In its latest global economic outlook, French financial services giant, Societe Generale has estimated a 45% risk of so-called ‘Brexit’ occurring.
If that does happen, Societe Generale has forecast the British economy could see at least a decade of stunted economic growth, with between 0.5% and 1% of annual GDP increases wiped out every year until 2026 at the earliest.
“There is a high risk that the UK could vote to leave the European Union, with significant economic damages resulting from such a risk scenario,” the bank said.
“Whatever the outcome, the result of the subsequent referendum is still too close to call.
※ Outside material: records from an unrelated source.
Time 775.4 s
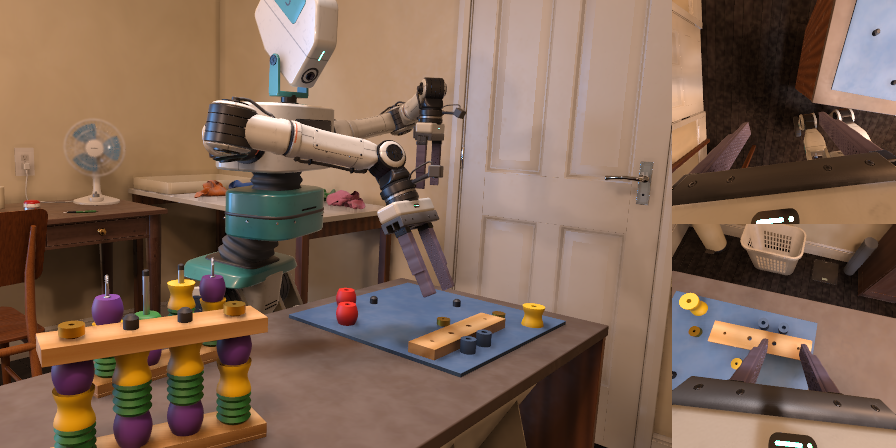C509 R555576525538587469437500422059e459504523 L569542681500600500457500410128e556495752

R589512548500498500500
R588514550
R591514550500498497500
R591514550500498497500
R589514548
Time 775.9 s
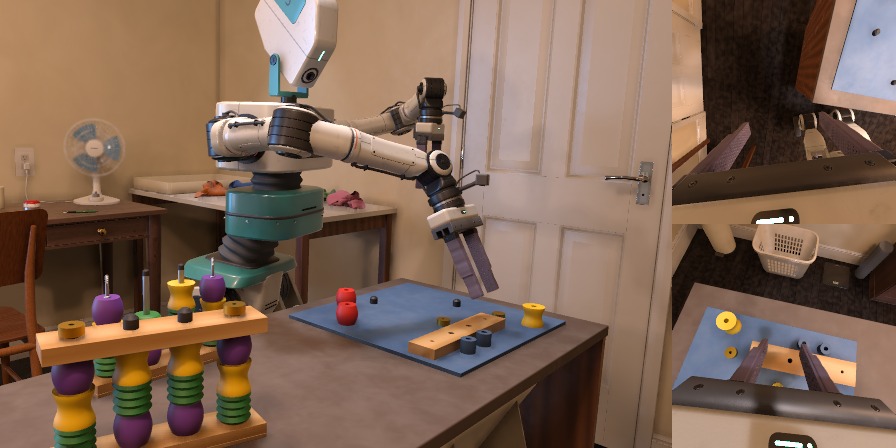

Currently the ‘out’ camp is making all the running,” it added.
In its latest outlook, Societe Generale said only half of UK prime minister, David Cameron’s four-point plan for an improved relationship between Britain and the EU is achievable; with the issue of sovereignty “nebulous” and immigration (preventing immigrants claiming benefits for four years) “the real sticking point”.
Meanwhile, a survey by accountancy giant Deloitte has shown that support amongst big UK businesses for Britain remaining in the EU has shrunk since the halfway point of 2015.
While most finance chiefs still favour maintaining membership, that majority now stands at 62% as opposed to 74% the last time Deloitte checked at the end of last June.
While Deloitte’s chief executive, David Sproul, noted a clear majority of chief financial officers within Britain’s biggest businesses still favour the UK being part of the EU, “the proportion of those expressing unqualified support has fallen.
This mirrors what we have seen from the broader public in opinion polls in the last six months,” he said.
A recent public survey of British citizens showed nearly half of them are now leaning towards a vote for the country to leave the EU.
With regard to the knock-on effect for Ireland, economic think-tank the ESRI recently said ‘Brexit’ could reduce bilateral trade flows between Ireland and Britain by at least 20% over the long term; while the Dublin-based Institute of International and Economic Affairs (IIEA) said a UK exit from the EU could wipe €6bn off the annual value of Irish exports.
Paddy Power is currently offering odds of 2/5 for Britain to remain in the EU; slightly widened from 1/2 only a month ago; and 7/4 for an exit.
In terms of a date for the actual vote, the company is offering odds of 2/7 for it to take place this year; 5/2 for a 2017 vote and 25/1 for it to be mothballed until 2018.
As well as Societe Generale, other surveys — by the likes of Mori and ICM— show 41% support for leaving the EU and 42% for remaining.